The dinnerware designed by Russel Wright is included in the rather broad [and vague] category, Mid Century Modern.  Russel Wright designed the new line of American Modern Dinnerware in the 1930s. His designs were, in part, a reaction to the formality of the late Victorian dinner table. Many courses served with service changes that required “help” in the kitchen. A way of living,  that was certainly at odds in the 1930s when many could no longer afford imported fancy serve ware or a household staff to serve. His stated intent was to bring design to everyone – American Modern would become the best selling dinnerware in American history.

His design took another turn; the post modernist turn.
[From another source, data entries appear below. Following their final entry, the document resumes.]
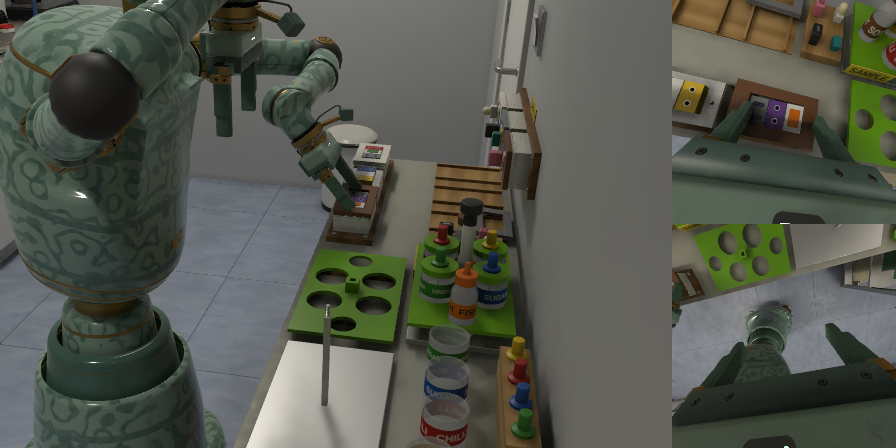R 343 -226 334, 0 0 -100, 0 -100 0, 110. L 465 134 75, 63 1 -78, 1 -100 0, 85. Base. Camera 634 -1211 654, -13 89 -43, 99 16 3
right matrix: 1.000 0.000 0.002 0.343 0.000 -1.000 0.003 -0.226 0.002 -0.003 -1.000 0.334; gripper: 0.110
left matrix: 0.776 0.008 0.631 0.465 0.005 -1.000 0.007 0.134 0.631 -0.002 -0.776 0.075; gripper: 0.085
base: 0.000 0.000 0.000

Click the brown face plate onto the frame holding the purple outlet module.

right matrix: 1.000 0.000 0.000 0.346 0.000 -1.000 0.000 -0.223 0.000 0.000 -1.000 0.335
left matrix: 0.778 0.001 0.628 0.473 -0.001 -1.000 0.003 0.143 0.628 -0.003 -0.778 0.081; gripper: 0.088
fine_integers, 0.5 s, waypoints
He looked to the form and function of each piece, first, and then applied glazes that reflected the natural world. You might even say, he used organic shapes and colors that soothed a generation in an era of unsettling news –  economic downturns, political unease and total war on a global scale. As much as his design fascinates, his later avocation to restore land that included abandoned quarries near the Hudson River inspires me. I plan to visit . .

The first piece of Russel Wright that I found was in a box in an abandoned trailer. Although I didn’t know who made the piece, I was captivated by the color and shape. I soon discovered the pitcher was manufactured by Iroquois China and designed by Russel Wright. The pitcher is definitive of Wright’s design – curves that do not end. There are no hard edges. Truly wonderful to hold and behold.  And the color  . . .  drawn from the forest at sunset.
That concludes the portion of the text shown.